= Abdul Rahman al-Lahim =

Abdul Rahman Al-Lahim (alternatively al-Lahem) (عبد الرحمن اللاحم; born 1971) is a Saudi human rights lawyer active in defending the civil rights of Saudi citizens.

Al-Lahim was born in the deeply conservative Qassim region. Until the late 1990s, Al-Lahim, who holds a degree in sharia, was an Arabic teacher as well as an Islamist, active in As-Sahwa al-Islamiyya. He is married and the father of two.

He became committed to civil rights while attending "Sharia school" in Imam Muhammad ibn Saud Islamic University in Riyadh. According to analysts of his work, Al-Lahim is effective because "He not only crafts effective legal arguments, but he also understands the conservative forces that hold the gavel."

On 6 November 2004, Al-Lahim was arrested by Saudi authorities for defending three reform activists on trial in Saudi Arabia charged with "issuing statements and collecting as many signatures as possible on petitions" calling for reforms in the Kingdom as well as of calling for the adoption of a constitutional monarchy and "using Western terminology" in demanding political reforms. All three activists and Al-Lahem were released in early August 2005 at the intervention of King Abdullah.

In 2005, he defended a high school teacher, Mohammad Al-Harbi, who had been sentenced to a punishment of 750 public lashes for mocking religion by speaking out against terrorism. Al-Harbi later received a royal pardon and all charges were dropped.
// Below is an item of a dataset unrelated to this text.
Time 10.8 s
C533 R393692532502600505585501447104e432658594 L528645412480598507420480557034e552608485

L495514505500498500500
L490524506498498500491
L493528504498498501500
In 2007, Al-Lahim also defended the rape victim known as the "Qatif girl" from a sentence of 200 public lashes and faced disbarment for taking her case. He was suspended from the case as a result of the appeal against the punishment and his licence, granted to Saudi lawyers by the ministry of justice, was revoked. He was charged with criticizing the judiciary and conducting activist campaigns in the media. Later his license was returned to him. Human rights organization Amnesty International criticized the persecution of al-Lahem.

A travel ban has been imposed against Al-Lahim since 2004 and protested by human right organizations.

In 2008, Al-Lahim was awarded The American Bar Association’s 2008 International Human Rights Lawyer Award in Vienna, although he was unable to attend due to his travel ban.

He started writing a column for Okaz Newspaper in April 2016.